TOKEN=$(echo $AUTH_RESPONSE | jq -r '.token')

# Test protected endpoint
echo "Testing protected endpoint..."
curl -f -H "Authorization: Bearer $TOKEN" \
     https://nucleus-staging.devops.africa/api/declarations

# Test database connection
echo "Testing database connection..."
kubectl exec deployment/nucleus -n nucleus -- \
  /app/tools/db-check --connection-string "$DB_CONNECTION"

# Test Kafka connectivity
echo "Testing Kafka connectivity..."
kubectl exec deployment/nucleus -n nucleus -- \
  /app/tools/kafka-check --bootstrap-servers "kafka-cluster-kafka-bootstrap:9092"

echo "All smoke tests passed!"

Monitoring Deployments

Deployment Metrics

Key Deployment Metrics:

# Deployment success rate
rate(deployment_status_condition{condition="Progressing",status="True"}[5m])

# Pod restart rate during deployment
rate(kube_pod_container_status_restarts_total[5m])

# Application response time during deployment
histogram_quantile(0.95, rate(http_request_duration_seconds_bucket[5m]))

# Error rate during deployment
rate(http_requests_total{status=~"5.."}[5m]) / rate(http_requests_total[5m])

Deployment Alerts:

groups:
- name: deployment.rules
  rules:
  - alert: DeploymentFailed
    expr: kube_deployment_status_condition{condition="Progressing",status="False"} == 1
    for: 10m
    labels:
      severity: critical
    annotations:
      summary: "Deployment {{ $labels.deployment }} failed"
      description: "Deployment has been failing for more than 10 minutes"

  - alert: HighErrorRateDuringDeployment
    expr: rate(http_requests_total{status=~"5.."}[5m]) / rate(http_requests_total[5m]) > 0.05
    for: 2m
    labels:
      severity: warning
    annotations:
      summary: "High error rate during deployment"
      description: "Error rate is {{ $value | humanizePercentage }}"

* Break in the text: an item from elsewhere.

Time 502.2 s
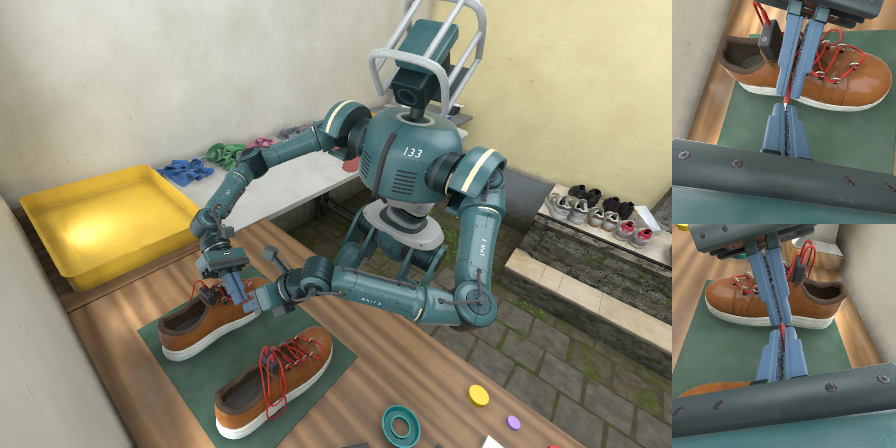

Troubleshooting Deployments

Common Deployment Issues

Pod Startup Failures:

# Check pod status
kubectl get pods -n nucleus
kubectl describe pod <pod-name> -n nucleus

# Check logs
kubectl logs <pod-name> -n nucleus --previous
kubectl logs deployment/nucleus -n nucleus --tail=100

# Check events
kubectl get events -n nucleus --sort-by=.metadata.creationTimestamp --field-selector involvedObject.name=<pod-name>

Image Pull Issues:

# Check image pull secrets
kubectl get secrets -n nucleus | grep docker
kubectl describe secret harbor-registry -n nucleus

# Test image pull manually
docker pull harbor.devops.africa/rciis/nucleus:v1.2.3

# Check registry connectivity
kubectl run debug --image=busybox -it --rm -- /bin/sh
# Inside pod: wget -O- https://harbor.devops.africa/v2/

Resource Constraints:

# Check resource usage
kubectl top nodes
kubectl top pods -n nucleus

# Check resource quotas
kubectl describe resourcequota -n nucleus

# Check node capacity
kubectl describe node <node-name>

Diagnostic Commands

# Check deployment status
kubectl get deployments -A
kubectl rollout status deployment/nucleus -n nucleus

# Check replica sets
kubectl get replicasets -n nucleus
kubectl describe replicaset <rs-name> -n nucleus

# Check ArgoCD application status
argocd app get nucleus-staging
argocd app diff nucleus-staging

# Check Helm releases
helm list -A
helm status nucleus -n nucleus

Best Practices

Deployment Strategy

  1. Automated Testing: Comprehensive test coverage before deployment
  2. Gradual Rollout: Use rolling updates or canary deployments
  3. Health Checks: Robust liveness and readiness probes
  4. Monitoring: Real-time monitoring during deployments

Change Management

  1. Code Review: All changes reviewed before deployment
  2. Documentation: Update documentation with changes
  3. Communication: Notify stakeholders of significant deployments
  4. Rollback Plan: Always have a rollback strategy

Security

  1. Image Scanning: Scan container images for vulnerabilities
  2. Secret Management: Secure handling of sensitive configuration
  3. Access Control: Limit deployment permissions
  4. Audit Trail: Maintain complete deployment history

Performance

  1. Resource Planning: Adequate resource allocation
  2. Scaling: Plan for traffic increases
  3. Optimization: Regular performance optimization
  4. Capacity Management: Monitor and plan capacity

For advanced deployment strategies and troubleshooting, refer to the Kubernetes and ArgoCD documentation.